Laliberte also observed Murphy’s strong belief in “the nature of poetry.”
“He considered himself to be a restorer of the value of structured poetry — with meter, rhyme and assonance — the classic elements,” working “assiduously” at his craft.
It was Richard Wilbur, he says, who “persuaded Tim to start writing devotional poems, explaining that this was a largely abandoned area of poetry,” and that most contemporary poetry was debased.
His later works, Laliberte says, were Holy Spirit-inspired, according to Murphy.
“Pope John Paul II came to him in a dream and basically told him that he was beloved of God, and that he loved Tim,” he says. “He was also an extraordinarily good raconteur — he gave the most interesting, animated stories,” though “you had to learn to listen a lot because he did most of the talking.”
Laliberte observed two sides of Murphy that seemed prominent: “the vulnerable, wounded side, and the very competent, survivalist, upbeat, enthusiastic” side, noting that he was a man “absolutely determined to live, and who really wanted to live for God.”
Last editor
Canadian poet Catherine Chandler was among a small group of writers who stayed in touch with Murphy online, and whom he called his “dear ones.” His request that Chandler edit his last collection came through email on Mother’s Day in 2018, a little over a month before his death.
His work was “spiraling out of control,” he’d noted, and he wasn’t lucid enough to complete the edits himself. “I’ve been summoning up the courage to ask for several weeks now. Please help me. Tim.”
Having just dreamt about him the night before, Chandler recalls, “Right away, I said, ‘Yes.’”
At that point, the refinement of Murphy’s work became a priority.
“He was so prolific, and up until that May, he was very optimistic,” Chandler says. “He was still making plans to go hunting with Steve and do other projects. He believed he had at least eight months more to live.”
Chandler wanted his last collection to be as perfect as possible, she says, but the writer was no longer there to consult. Finally, with the help of a proofreader, Julie Sih, she completed the editing by the end of September and sent it off to North Dakota for final edits.
In an editor’s note at the beginning of “Last Poems,” Chandler writes, “In his unmistakable voice, and often in stark language almost too painful to read, Tim chronicles his physical, spiritual and emotional life during his final months…”

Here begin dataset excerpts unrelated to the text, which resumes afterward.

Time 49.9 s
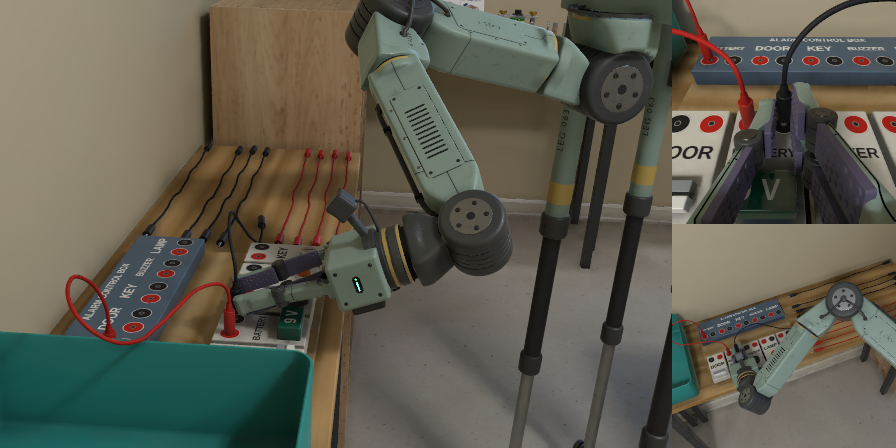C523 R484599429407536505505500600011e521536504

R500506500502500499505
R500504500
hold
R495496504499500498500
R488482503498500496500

The faithful will appreciate his devotional works, she says, but the more secular will also enjoy themes that include hunting, sailing and Murphy’s observation of landscape.

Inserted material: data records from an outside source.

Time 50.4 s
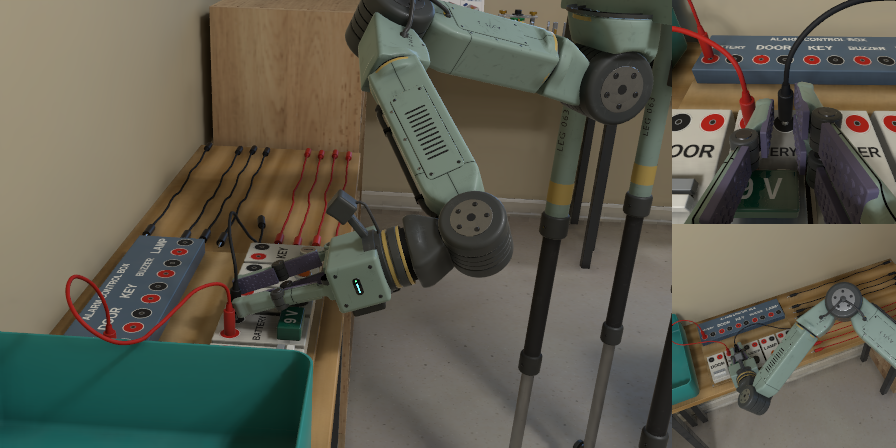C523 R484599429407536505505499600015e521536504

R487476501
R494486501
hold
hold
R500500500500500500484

“I miss him very much,” Chandler says. “It’s like a light has gone out somewhere. The poetry world has lost a brilliant poet and a very fine person.”
Scheduled to be released June 30, “Last Poems” will be available for purchase through www.ndsupress.org, Baker & Taylor, Amazon and many independent bookstores.
[For the sake of having a repository for my newspaper columns and articles, I reprint them here, with permission, a week after their run date. The preceding ran in The Forum newspaper on May 14, 2021.]